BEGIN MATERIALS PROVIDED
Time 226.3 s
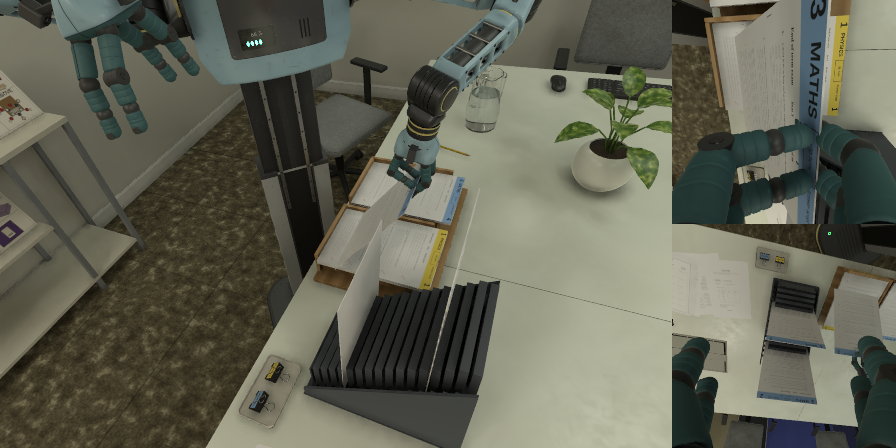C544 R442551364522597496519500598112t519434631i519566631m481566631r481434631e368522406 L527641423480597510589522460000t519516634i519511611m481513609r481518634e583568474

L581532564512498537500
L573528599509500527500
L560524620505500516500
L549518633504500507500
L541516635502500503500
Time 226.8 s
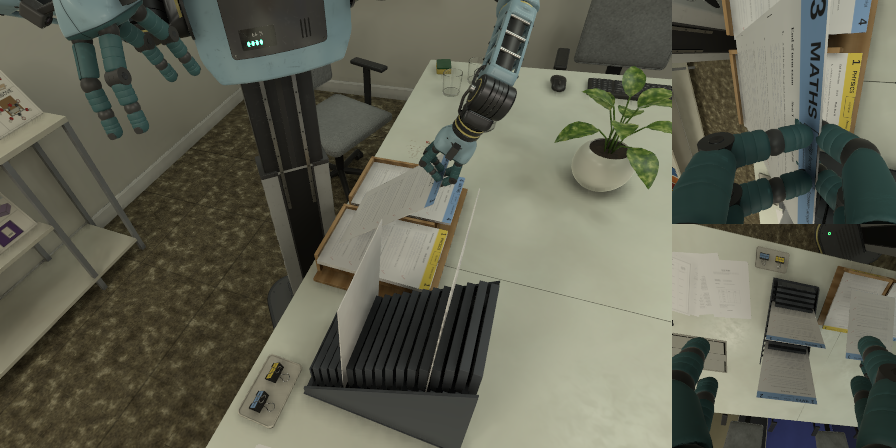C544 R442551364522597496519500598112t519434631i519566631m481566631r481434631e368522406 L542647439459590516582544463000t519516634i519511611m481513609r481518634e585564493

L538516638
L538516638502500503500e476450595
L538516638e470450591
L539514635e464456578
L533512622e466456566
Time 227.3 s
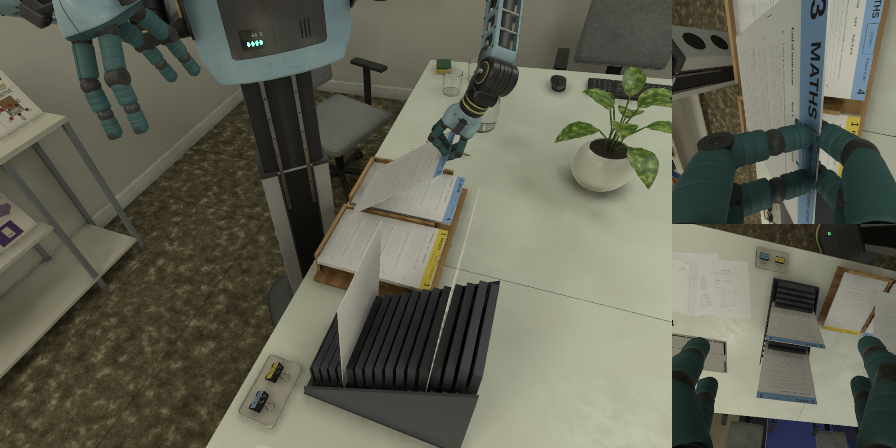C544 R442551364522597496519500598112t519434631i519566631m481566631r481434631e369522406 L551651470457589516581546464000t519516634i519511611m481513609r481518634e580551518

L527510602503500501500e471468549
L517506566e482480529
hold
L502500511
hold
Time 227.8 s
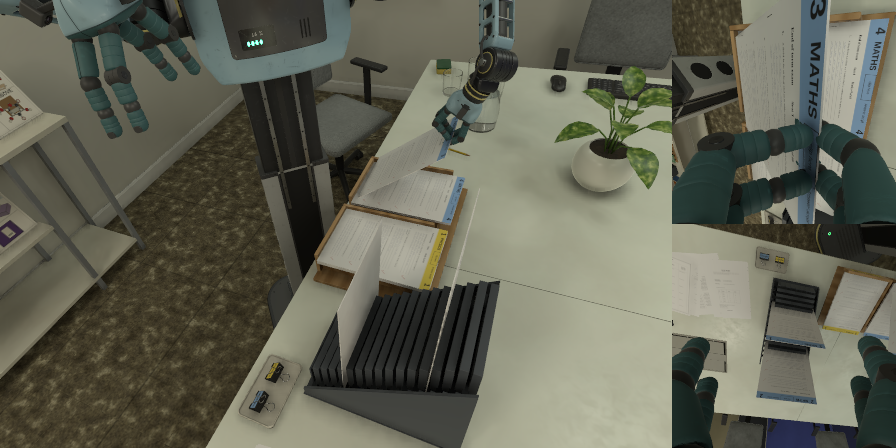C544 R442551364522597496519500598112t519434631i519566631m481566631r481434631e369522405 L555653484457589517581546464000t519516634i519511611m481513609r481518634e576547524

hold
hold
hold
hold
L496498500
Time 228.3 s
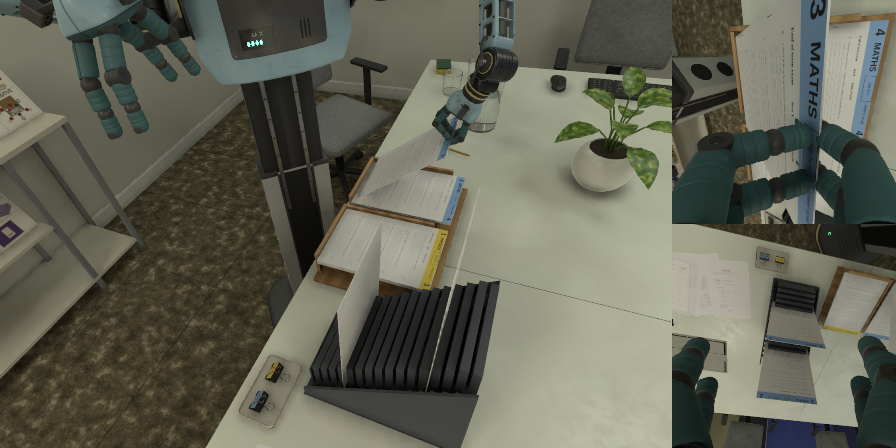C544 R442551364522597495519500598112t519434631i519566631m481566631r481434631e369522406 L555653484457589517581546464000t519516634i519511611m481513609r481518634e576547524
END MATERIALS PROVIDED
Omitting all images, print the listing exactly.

Time 226.3 s
C544 R442551364522597496519500598112t519434631i519566631m481566631r481434631e368522406 L527641423480597510589522460000t519516634i519511611m481513609r481518634e583568474

L581532564512498537500
L573528599509500527500
L560524620505500516500
L549518633504500507500
L541516635502500503500
Time 226.8 s
C544 R442551364522597496519500598112t519434631i519566631m481566631r481434631e368522406 L542647439459590516582544463000t519516634i519511611m481513609r481518634e585564493

L538516638
L538516638502500503500e476450595
L538516638e470450591
L539514635e464456578
L533512622e466456566
Time 227.3 s
C544 R442551364522597496519500598112t519434631i519566631m481566631r481434631e369522406 L551651470457589516581546464000t519516634i519511611m481513609r481518634e580551518

L527510602503500501500e471468549
L517506566e482480529
hold
L502500511
hold
Time 227.8 s
C544 R442551364522597496519500598112t519434631i519566631m481566631r481434631e369522405 L555653484457589517581546464000t519516634i519511611m481513609r481518634e576547524

hold
hold
hold
hold
L496498500
Time 228.3 s
C544 R442551364522597495519500598112t519434631i519566631m481566631r481434631e369522406 L555653484457589517581546464000t519516634i519511611m481513609r481518634e576547524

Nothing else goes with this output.